Simalungun, Hetanews.com - Penggeladahan yang dilakukan tim jaksa dari Kejatisu (Kejaksaan Tinggi Sumut) pada Kamis (1/7) terkait pengusutan dugaan korupsi pemasangan Sambungan Rumah kepada Masyarakat Berpenghasilan Rendah (SR-MBR). Dengan dana hibah Rp 14.100.000.000.

Demikian dikatakan Kasi Intel Kejaksaan Negeri Simalungun Ratno Habeahan Pasaribu SH kepada wartawan siang itu melalui pers relisnya. Tim penyidik Kejatisu mendatangi kantor PDAM Tirtalihou di Pematang Raya sekira pukul 09.00 wib.

"Penggeledahan terkait penanganan perkara dalam dugaan tindak pidana korupsi pada proyek pemasangan sambung rumah (SR) untuk masyarakat berpenghasilan rendah (MBR) dari program hibah air minum sebanyak 4637 sambungan.
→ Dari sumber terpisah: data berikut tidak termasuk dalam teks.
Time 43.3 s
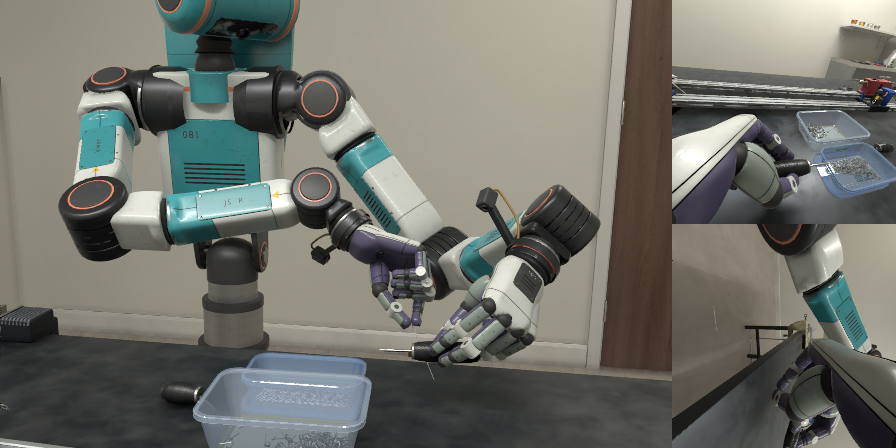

Terdiri dari 2.637 SR tahun 2019 dan sebanyak 2000 SR tahun 2018. Juga dugaan adanya pemungutan liar dalam pemasangan sambung rumah (SR) kepada masyarakat berpenghasilan rendah (MBR) yg dilakukan oleh PDAM Tirta Lihou Kabupaten Simalungun," jelas Pasaribu.

Tak hanya kantor PDAM Tiralihou saja yang digeledah, tetapi Rumah dinas direktur PDAM yg terletak di komplek pegawai PDAM Tirta Lihou, Jalan Jon Horailam Saragih, Kec. Raya, Kabupaten Simalungun juga turut digeledah.

Dijelaskan Ratno, jika penggeledahan tersebut untuk mencari dokumen dokumen yg dibutuhkan dalam penyidikan. Dalam perkara tersebut, tim penyidik Kejaksaan Tinggi Sumatera Utara belum menetapkan tersangka.

"Dalam pengusutan kasus tersebut, belum ditetapkan siap tersangka," jelasnya.

Terkait kerugian negara, juga masih dilakukan perhitungan. Adapun total dana hibah yang dikelola untuk pemasangan SR-MBR mencapai Rp 14.100.000.000 (Empat Belas Miliar Seratus Juta Rupiah) yang terdiri dari Hibah senilai Rp 6.000.000 (Enam Miliar Rupiah) pada tahun 2018 dan hibah senilai Rp 8.100.000.000 (Delapan Miliar Seratus Juta Rupiah) pada tahun 2019. 

Tim juga menemukan berkas-berkas yang penting terkait penanganan perkara di Rumah Dinas Direktur PDAM Tirta Lihou sehingga nantinya penyidik akan mendalami sejauh mana peran Direktur Utama dalam Dugaan Tindak Pidana Korupsi pada kegiatan pemasangan Sambungan Rumah Masyarakat Berpenghasilan Rendah (SR-MBR) Pada PDAM Tirta Lihou Kabupaten Simalungun, tutup Pasaribu.